La tyrannie du clin d’oeil ;)

Billet où il ne sera pas question de l’image qu’imposent les magazines féminins aux pauvres jeunes filles souffrant d’embonpoint.

Pour quelqu’un qui gagne sa vie à aligner les mots de la meilleure façon qu’il soit pour se faire comprendre le plus clairement possible, le clin d’œil, pas le mouvement de paupière, mais le binôme constitué d’un point virgule suivi d’une parenthèse droite, est un aveu d’échec. Il est, au même titre que l’acronyme «lol», le résultat d’une incapacité à communiquer une émotion toute simple comme le rire ou, dans le cas du clin d’œil, une certaine forme de connivence, sans passer par un raccourci clavier.

Plus insultant encore pour ceux dont écrire est la principale activité, comme une image vaut mille mots et encore plus de caractères typographiques, de l’union de «;» et de «)» naît désormais un petit dessin, et dans le pire des cas, un dessin en trois dimensions ou en .gif animé.

J’ai toujours refusé de me résoudre à écrire «lol», même dans les séances de clavardage les plus rigolotes. D’abord, c’est un anglicisme puisqu’il s’agit de l’abréviation de l’expression «laughing out loud», mais surtout, je continue à éprouver de l’affection pour l’interjection «Ah! Ah! Ah!», qui, convenons-en, a fait ses preuves depuis longtemps pour signifier l’hilarité.
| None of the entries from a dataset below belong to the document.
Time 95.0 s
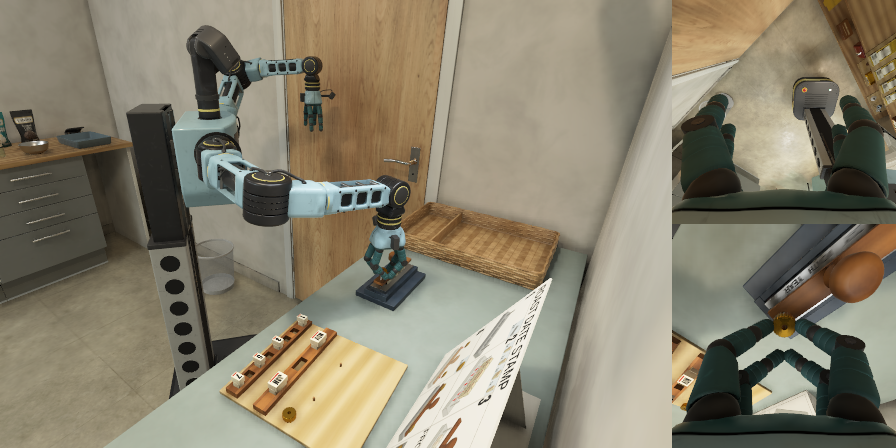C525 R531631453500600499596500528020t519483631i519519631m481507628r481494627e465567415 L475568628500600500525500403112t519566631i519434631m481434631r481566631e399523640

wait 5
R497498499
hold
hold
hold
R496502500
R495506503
Déjà que je considère qu’il y a abus de points d’exclamation dès que leur emploi n’est pas grammaticalement justifié, imaginez mon rapport à «lol» et aux phrases qui se terminent par un tsunami de «!!!!!». Comme disait F. Scott Fitzgerald : «An exclamation point is like laughing at your own joke». Conclusion : l’internet est rempli de Peter MacLeod.

J’ai toutefois cédé à ce conservatisme typographique devant la nécessité du clin d’œil, que j’ai, dans un moment de faiblesse, jugé utile, tantôt pour atténuer l’effet d’un courriel en palliant l’absence d’information non verbale propre à la communication électronique, tantôt par paresse, pour éviter d’avoir à expliquer en menus détails la signification précise d’une phrase légèrement baveuse. J’ai tout de même usé du symbole avec parcimonie. Comme dans :

«Merci pour ce dessert des dieux, il valait amplement les 30 minutes de tapis roulant ;)»

Ici, le clin d’œil remplace autant de mots que : «ce n’était vraiment pas nécessaire, ces 450 calories, et c’est un peu de ta faute si j’ai dû me clancher une demi-heure de plus au gym, mais cette verrine de chocolat au caramel m’a néanmoins fait passer un agréable moment».

Vous conviendrez que c’est pratique.

Malgré ça, malgré que j’aie pilé maintes fois sur mon orgueil d’auteure en utilisant l’amalgame graphique ici décrié à des fins d’esthétique sociale, paraît que mes courriels sont encore parmi les plus expéditifs. Genre que si j’étais un de mes courriels, je serais Denise Filiatrault.

Combien de fois ai-je froissé un égo ou semé le doute quant à ma bienveillance ou ma complicité par la simple omission d’un «;-)»? Comme si mon incapacité à m’abaisser à l’écriture vernaculaire de l’ère électronique faisait de moi une sorte d’autiste de l’internet. Comme si l’absence de sourires et autres froncements de sourcils de ma vie virtuelle donnait aux gens l’impression que je n’ai, comme disait ma grand-mère, pas de façons. Comme si la langue écrite, qui s’en était pourtant bien tirée jusque-là, des correspondances de Joséphine aux traités de paix, ne répondait plus à elle seule aux exigences de la bienséance. Comme si la politesse et l’adéquation sociale passaient désormais exclusivement par l’emploi d’onomatopées d’usage tel que «lol».

L’autre jour, j’ai appris que «lol» avait fait son entrée dans le Petit Robert 2013, aux côtés des mots «ambitionner» et «sloche», ainsi que de l’expression «se sucrer le bec». Je n’ai rien contre l’ajout de nouveaux mots à la langue française, surtout quand ils viennent du Québec. J’aurais difficilement pu écrire un livre sur les «dépanneurs», si j’avais été contre l’évolution de la langue.

J’aimerais juste qu’on se questionne sur les raisons qui nous poussent à utiliser des dessins pour écrire et sur la rectitude sociale qui fait en sorte qu’une phrase peut désormais créer un malaise si elle n’est pas ponctuée d’un sourire. Un jour, le mot «arrêt» sera jugé trop dur, et nos rues seront parsemées de pancartes octogonales rouges, sur lesquelles on pourra lire «stp arrête lol ;)». Je vous aurai prévenus.